The words hang between them. She hears them land in the silence, feels them settle like the dust motes in the light. Three breaths pass. Four. His hand doesn't move. His thumb stays still.
"And if you do?" His voice is careful now, measured in a way that makes her chest ache. "What happens then?"
She finally looks up. His blue eyes meet hers, and she sees something raw in them—not hunger, not want. Fear. The same fear she feels, mirrored back at her. The fear of what happens when the distance closes and there's nothing left to hold between them but the truth.
"I don't know," she says again. Her voice is barely a whisper. "But I want to find out."
She touches him. Her fingertips brush the side of his thumb—barely, a whisper of contact, the lightest possible landing. His skin is warm. She feels the tremor run through him, or maybe that's her hand, or maybe it doesn't matter whose body is shaking because they're both doing it now, together, in the silence of a room that has held all their words and is finally holding something more.
His thumb moves. Not away—toward. A single degree of rotation, the barest shift in angle, and suddenly her fingertip is no longer brushing the side of his thumb but resting against the pad of it, skin to skin, the contact solid and real and terrifying. She feels the callus there, the roughness of a man who works with his hands, and beneath that, the tremor she felt before—stronger now, closer to the surface.
Neither of them speaks. The clock ticks. The light holds.
She should pull away. She knows this. Every rational part of her has already catalogued the reasons: the institution, the rumors, the power dynamic, the way his voice goes careful when he says her name. But her hand stays where it is, and his thumb stays pressed against her fingertip, and the distance between them has collapsed into something she can't rebuild.
"This is the line." His voice is barely a whisper, rough at the edges, as if the words are being pulled from somewhere deep. "You understand that, don't you?"

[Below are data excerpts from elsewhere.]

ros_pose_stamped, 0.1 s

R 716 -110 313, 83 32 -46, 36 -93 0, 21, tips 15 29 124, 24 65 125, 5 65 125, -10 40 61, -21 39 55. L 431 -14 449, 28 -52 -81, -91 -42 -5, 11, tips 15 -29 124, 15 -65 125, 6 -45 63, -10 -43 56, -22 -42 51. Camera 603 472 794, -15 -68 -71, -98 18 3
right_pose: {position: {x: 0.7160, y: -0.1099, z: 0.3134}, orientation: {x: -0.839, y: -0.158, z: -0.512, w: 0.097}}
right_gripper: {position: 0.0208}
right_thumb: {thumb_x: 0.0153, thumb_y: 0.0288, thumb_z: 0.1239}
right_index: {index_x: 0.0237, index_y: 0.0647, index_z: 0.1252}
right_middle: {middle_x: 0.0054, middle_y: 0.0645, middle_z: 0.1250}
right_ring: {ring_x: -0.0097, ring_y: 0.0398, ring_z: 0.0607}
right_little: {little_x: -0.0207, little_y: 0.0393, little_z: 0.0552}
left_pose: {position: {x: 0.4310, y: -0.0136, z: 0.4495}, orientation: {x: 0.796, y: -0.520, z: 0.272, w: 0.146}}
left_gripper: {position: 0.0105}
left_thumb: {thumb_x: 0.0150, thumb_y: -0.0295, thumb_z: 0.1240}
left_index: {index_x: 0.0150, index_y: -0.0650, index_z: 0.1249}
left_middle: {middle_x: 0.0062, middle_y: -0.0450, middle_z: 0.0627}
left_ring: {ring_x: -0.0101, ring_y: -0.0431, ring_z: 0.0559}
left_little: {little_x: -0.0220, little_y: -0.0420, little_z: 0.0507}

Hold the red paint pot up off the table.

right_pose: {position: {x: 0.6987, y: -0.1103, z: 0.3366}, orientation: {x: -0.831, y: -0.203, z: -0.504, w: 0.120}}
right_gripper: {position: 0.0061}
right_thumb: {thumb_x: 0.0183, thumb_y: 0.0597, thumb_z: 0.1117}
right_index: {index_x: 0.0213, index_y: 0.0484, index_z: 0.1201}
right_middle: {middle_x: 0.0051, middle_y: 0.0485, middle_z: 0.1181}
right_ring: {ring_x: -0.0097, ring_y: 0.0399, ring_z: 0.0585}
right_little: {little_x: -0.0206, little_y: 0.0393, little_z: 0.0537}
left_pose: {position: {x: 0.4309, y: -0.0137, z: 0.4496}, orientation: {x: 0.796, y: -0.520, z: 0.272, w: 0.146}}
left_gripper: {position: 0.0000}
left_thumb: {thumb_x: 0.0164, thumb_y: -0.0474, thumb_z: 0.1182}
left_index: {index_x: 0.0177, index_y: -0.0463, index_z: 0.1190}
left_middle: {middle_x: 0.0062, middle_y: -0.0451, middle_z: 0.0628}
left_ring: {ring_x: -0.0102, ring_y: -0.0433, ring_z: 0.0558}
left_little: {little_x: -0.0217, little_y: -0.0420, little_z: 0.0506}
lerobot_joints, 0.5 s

She does. She's known it since the moment she walked into this office, since the first time his blue eyes held hers and she felt something shift in her chest. The line was always there. She's spent three weeks circling it, testing its boundaries, pretending she was just studying him, just curious, just a graduate student chasing a thesis. But her fingertip is pressed against his thumb, and the pretense has finally crumbled.

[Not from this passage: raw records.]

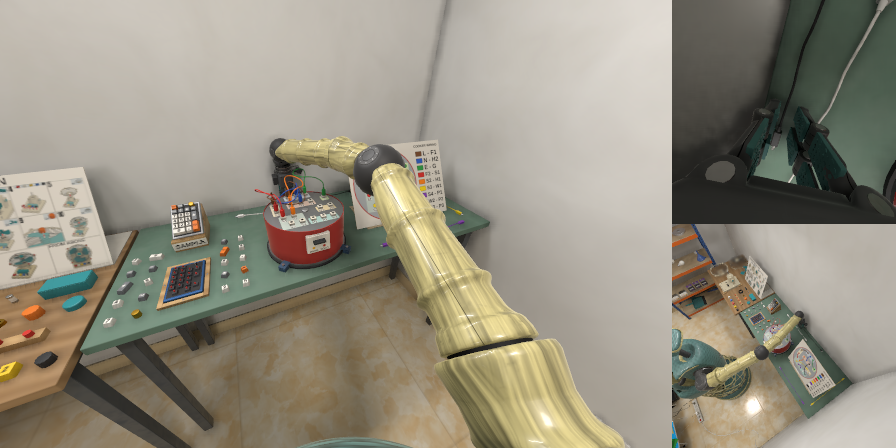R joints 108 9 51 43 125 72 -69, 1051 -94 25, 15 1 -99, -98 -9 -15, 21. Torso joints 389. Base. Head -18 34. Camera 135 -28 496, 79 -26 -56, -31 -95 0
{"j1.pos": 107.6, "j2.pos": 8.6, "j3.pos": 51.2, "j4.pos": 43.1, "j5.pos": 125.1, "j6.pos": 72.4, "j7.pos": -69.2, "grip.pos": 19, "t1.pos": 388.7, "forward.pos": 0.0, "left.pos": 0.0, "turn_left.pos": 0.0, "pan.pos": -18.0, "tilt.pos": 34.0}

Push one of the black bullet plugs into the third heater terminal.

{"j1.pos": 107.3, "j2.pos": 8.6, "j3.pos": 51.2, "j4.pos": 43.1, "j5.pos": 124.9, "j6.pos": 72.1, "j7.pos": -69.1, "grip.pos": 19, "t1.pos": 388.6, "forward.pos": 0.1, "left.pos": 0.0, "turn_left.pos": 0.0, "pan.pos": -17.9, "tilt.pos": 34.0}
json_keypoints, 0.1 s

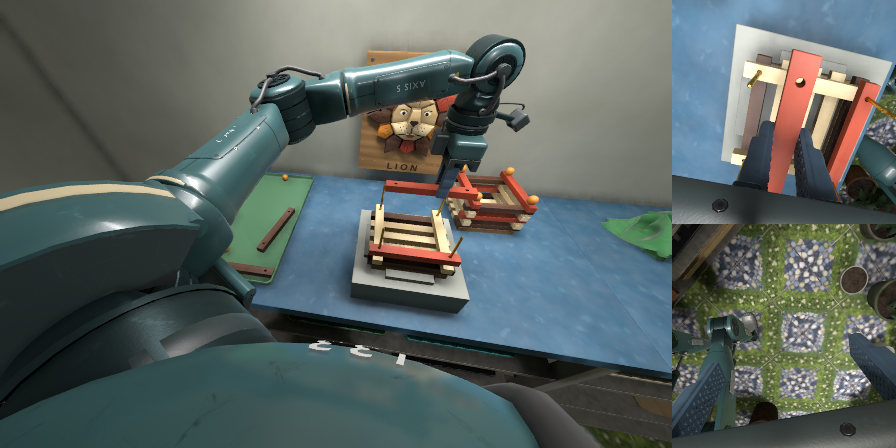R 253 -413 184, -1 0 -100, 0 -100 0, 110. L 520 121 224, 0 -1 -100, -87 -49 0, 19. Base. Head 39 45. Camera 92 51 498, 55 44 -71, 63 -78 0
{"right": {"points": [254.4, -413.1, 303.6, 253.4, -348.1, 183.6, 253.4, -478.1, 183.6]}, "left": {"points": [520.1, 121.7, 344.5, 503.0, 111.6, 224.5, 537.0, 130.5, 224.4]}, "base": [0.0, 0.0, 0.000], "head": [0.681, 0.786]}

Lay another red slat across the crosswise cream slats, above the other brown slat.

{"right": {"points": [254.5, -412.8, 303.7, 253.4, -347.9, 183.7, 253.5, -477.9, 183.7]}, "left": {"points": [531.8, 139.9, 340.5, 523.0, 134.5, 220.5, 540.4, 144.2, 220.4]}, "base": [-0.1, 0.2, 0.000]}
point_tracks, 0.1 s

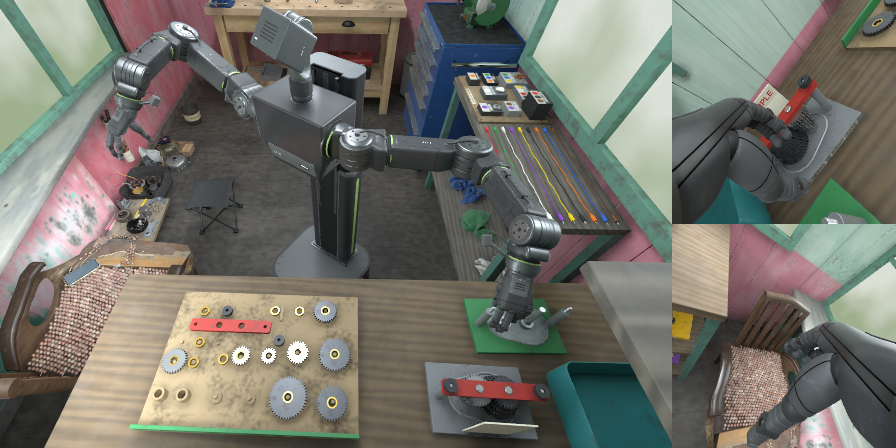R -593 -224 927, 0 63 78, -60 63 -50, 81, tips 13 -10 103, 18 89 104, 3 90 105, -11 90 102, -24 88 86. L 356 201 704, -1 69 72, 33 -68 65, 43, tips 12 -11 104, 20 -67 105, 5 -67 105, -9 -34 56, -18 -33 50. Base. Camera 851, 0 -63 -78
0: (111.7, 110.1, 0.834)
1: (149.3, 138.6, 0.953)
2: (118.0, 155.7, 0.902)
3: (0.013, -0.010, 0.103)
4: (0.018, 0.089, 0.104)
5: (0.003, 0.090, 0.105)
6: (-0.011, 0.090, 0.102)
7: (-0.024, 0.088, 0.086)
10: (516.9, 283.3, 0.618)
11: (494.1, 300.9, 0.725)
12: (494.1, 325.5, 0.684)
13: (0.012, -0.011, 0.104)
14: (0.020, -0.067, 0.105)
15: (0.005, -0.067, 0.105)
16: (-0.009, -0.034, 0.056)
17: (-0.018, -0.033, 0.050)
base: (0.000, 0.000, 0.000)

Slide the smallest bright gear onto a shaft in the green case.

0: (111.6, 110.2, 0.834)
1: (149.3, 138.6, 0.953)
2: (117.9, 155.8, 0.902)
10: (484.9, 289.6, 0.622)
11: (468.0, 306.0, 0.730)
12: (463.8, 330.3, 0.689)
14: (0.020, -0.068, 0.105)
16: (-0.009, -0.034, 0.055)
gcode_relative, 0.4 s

"Yes." Her voice breaks on the word, and she doesn't care. "I understand."
His eyes close. Just for a second. She watches the tension in his jaw, the way his breath catches and holds, and she understands that he's fighting something inside himself—the same control he's been holding onto since the moment they met, the same fear she saw mirrored in his gaze when she said she wanted to find out what happens when the distance closes.

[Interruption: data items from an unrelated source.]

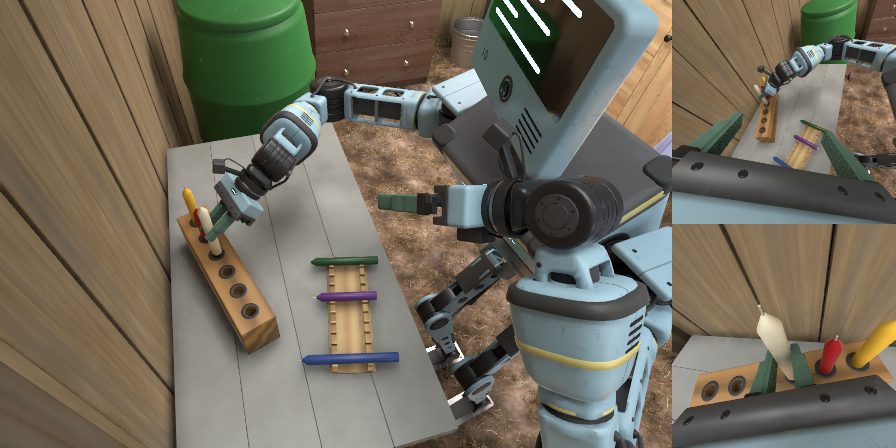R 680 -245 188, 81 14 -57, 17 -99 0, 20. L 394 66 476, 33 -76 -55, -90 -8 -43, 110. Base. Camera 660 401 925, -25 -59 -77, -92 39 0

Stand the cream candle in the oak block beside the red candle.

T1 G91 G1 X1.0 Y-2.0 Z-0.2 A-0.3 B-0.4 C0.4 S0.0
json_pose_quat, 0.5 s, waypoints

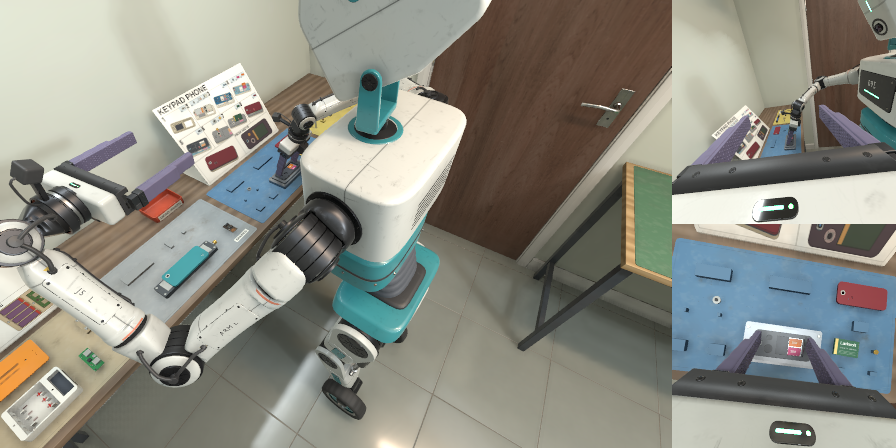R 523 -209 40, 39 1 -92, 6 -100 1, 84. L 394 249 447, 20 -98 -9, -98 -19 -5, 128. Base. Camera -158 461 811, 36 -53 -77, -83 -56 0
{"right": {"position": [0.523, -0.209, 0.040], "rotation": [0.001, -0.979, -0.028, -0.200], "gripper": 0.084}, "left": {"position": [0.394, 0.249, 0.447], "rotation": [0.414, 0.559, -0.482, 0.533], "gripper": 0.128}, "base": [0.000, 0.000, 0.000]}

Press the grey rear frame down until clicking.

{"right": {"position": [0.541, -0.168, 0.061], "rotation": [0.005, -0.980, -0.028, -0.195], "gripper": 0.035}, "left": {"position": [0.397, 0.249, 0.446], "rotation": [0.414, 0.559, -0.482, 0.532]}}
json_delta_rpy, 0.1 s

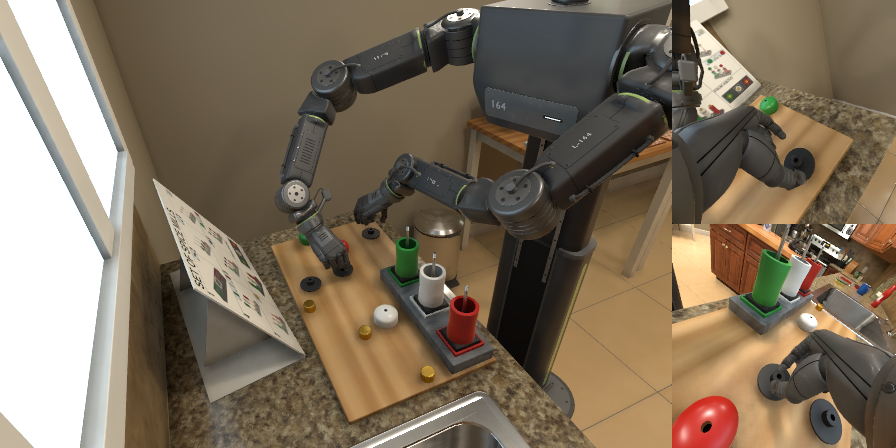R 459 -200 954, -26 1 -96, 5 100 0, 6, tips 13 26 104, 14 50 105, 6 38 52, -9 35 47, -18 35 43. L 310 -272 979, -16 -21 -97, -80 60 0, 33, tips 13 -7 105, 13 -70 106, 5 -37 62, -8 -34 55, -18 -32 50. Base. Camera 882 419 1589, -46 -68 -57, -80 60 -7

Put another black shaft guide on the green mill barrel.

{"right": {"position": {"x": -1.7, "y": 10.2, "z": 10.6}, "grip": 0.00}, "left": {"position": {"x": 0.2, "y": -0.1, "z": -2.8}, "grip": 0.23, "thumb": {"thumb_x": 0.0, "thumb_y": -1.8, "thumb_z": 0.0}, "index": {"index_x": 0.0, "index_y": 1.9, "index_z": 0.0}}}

When he opens his eyes again, something in them has shifted. The rawness is still there, but beneath it, there's a resignation she doesn't know how to read. "If we cross this," he says, "there's no going back. Do you understand what I'm telling you?"
She feels the weight of his words land in her chest. He's not asking if she understands the policy, the rules, the professional boundaries. He's asking if she understands him—what he carries, what he's afraid of, what happens when a man who has spent years building walls lets someone through.
Her fingertip presses harder against his thumb. A choice. A commitment. "I understand."